Я приходил к нему потом. Один раз, много позже. Лишь для того, чтобы узнать, что он тоже мертв. Чума-74.

* * *

Кадровичке перевалило за сорок, но выглядела она явно не на свои годы. Похоже, что реклама косметической линии от «Наноздоровья» не целиком состояла из зазывающей брехни.

– Юрий? – спросила она, посмотрев на мою коляску. Все смотрят на мою коляску. Мне это даже нравится. Пока люди еще смотрят на коляску – значит, такие вещи не стали окончательно обыденностью, нормой, на которую просто не обращают внимания. Тоже небольшой элемент надежды, крохотная ее составляющая.

Я кивнул. Поздоровался.

– Посмотрим, что смогу вам предложить. – Она уткнулась в монитор, задавая запрос. – Если хотите, то можете пересесть на стул. Глупо, понимаю. Просто я всегда предлагаю кандидатам присесть, это уже привычка, доведенная до автоматизма. И теперь я даже сосредоточиться не могу: мне все кажется, что я чего-то не сделала, бросила работу на полпути.

– Считайте, что предложили, – усмехнулся я. – Но, пожалуй, я посижу на своем.

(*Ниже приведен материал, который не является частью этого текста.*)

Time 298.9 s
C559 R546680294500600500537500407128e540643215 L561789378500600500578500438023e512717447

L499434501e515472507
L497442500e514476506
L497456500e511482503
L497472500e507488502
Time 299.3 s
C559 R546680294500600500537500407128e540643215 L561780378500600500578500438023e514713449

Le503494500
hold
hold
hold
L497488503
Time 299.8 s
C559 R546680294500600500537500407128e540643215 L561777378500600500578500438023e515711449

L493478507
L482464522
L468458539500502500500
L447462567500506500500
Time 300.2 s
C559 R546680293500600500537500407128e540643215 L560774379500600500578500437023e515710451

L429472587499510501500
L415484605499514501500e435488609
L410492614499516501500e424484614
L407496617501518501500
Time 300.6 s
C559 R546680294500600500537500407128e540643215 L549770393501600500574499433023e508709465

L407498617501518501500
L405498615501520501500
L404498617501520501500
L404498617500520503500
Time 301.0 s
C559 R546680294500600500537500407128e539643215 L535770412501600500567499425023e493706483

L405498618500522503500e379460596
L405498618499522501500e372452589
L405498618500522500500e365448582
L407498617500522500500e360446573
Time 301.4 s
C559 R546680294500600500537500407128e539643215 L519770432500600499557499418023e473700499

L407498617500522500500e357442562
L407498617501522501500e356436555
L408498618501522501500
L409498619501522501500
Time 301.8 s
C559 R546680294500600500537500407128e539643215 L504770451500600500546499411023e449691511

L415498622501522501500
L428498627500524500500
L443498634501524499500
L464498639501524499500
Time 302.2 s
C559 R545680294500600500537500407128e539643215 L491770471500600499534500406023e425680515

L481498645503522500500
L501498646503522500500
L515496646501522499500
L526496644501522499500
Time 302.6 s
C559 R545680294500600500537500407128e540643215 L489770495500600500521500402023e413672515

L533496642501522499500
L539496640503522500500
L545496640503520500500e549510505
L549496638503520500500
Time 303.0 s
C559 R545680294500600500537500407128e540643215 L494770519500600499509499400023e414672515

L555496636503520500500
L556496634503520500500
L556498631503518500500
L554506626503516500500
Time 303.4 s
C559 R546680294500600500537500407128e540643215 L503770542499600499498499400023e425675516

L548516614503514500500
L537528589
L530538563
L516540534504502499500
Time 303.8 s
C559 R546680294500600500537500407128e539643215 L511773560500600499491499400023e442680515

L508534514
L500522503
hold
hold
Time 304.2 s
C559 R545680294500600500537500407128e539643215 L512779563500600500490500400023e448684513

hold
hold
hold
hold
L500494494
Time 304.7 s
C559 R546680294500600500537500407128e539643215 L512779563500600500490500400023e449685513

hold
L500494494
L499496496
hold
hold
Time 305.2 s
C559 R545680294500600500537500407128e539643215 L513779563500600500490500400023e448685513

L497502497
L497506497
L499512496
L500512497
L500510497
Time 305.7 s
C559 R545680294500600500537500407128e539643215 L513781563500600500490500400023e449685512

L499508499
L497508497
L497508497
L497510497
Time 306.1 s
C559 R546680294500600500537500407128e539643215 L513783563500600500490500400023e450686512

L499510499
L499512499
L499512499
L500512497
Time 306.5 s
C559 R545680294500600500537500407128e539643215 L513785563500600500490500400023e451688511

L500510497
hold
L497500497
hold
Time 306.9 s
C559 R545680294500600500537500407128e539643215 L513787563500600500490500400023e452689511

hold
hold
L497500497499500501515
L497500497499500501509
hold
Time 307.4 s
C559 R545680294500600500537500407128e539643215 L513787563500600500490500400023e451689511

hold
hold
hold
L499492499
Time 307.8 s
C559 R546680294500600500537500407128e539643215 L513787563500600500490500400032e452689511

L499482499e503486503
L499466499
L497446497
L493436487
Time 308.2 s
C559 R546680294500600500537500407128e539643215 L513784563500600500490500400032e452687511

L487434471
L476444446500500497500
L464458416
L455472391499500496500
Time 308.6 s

– Конечно. Смотрите, что можно сделать. Мы берем вас во вспомогательный персонал, что означает, что в офисе вы даже не будете светиться. Допустим, сейчас есть вакансии кладовщиков на наших складах. Сложная работа, честно признаться, постоянные проверки, ревизии, аудиты остатков. Сами понимаете, в наших распределительных складах столько добра, что есть за чем следить. Бандиты, говорят, начали вокруг них ошиваться, все пробуют как-то получить доступ к нашим товарам. Две вооруженные стычки за последний год. Хорошо еще, что служба безопасности у нас тоже не самая слабая. Зато – для этой должности не нужно высшего образования. И она как раз то, что нам сейчас надо, – в сторонке от всех, но при этом вы становитесь абсолютно равноправным сотрудником компании.

– А после? Как с ногами?

– А очень просто. Сейчас пойдете на медосмотр. Еще, из-за того что должность связана с материальной ответственностью, поговорите с ребятами из СБ. На кладовщика не распространяются никакие из требований по физической форме, так что ваша… травма не является препятствием. Врач, к которому вы пойдете на медосмотр, напишет все правильно, я ему позвоню. Что-нибудь вроде «ограниченная двигательная активность, не препятствующая исполнению непосредственных служебных обязанностей». В СБ ребята тоже нормальные, вы с ними, главное, не спорьте, и все будет хорошо.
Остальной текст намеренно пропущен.